The reactivity of triboracyclopropenyl-containing compounds is relatively under-explored, as only one example has been prepared in the solution phase. The compound reported by Braunschweig, Na_{4}[B_{3}(NCy_{2})_{3}]_{2} • 2 DME, is an extremely potent reductant with an oxidation potential of -2.42 V vs. the ferrocene/ferrocenium couple. As a result, it is capable of reducing chloroboranes to afford tetrahedral B clusters, along with reducing PbCl_{2} directly to metallic Pb. In addition, it will undergo a ring-opening reaction at the B_{3} moiety by abstracting chlorine atoms from hexachloroethane. This level of reducing power is roughly comparable to an alkali metal, and has not been previously observed for any molecule based on an organic framework.
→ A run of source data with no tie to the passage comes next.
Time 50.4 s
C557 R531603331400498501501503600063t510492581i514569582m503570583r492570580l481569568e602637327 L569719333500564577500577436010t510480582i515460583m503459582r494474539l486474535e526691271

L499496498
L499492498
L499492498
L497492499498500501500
Although most examples of transition metal-doped trinuclear boron clusters do not contain an aromatic triboracyclopropenyl fragment, the reactivity of such species with small molecules is likely to attract increasing scientific interest. It has been demonstrated under the conditions of mass spectrometry that VB_{3}^{+} dehydrogenates methane to afford the products VB_{3}CH_{2}^{+} and H_{2}. A minor side reaction that produces VH^{+} and eliminates B_{3}CH_{3} is also operative.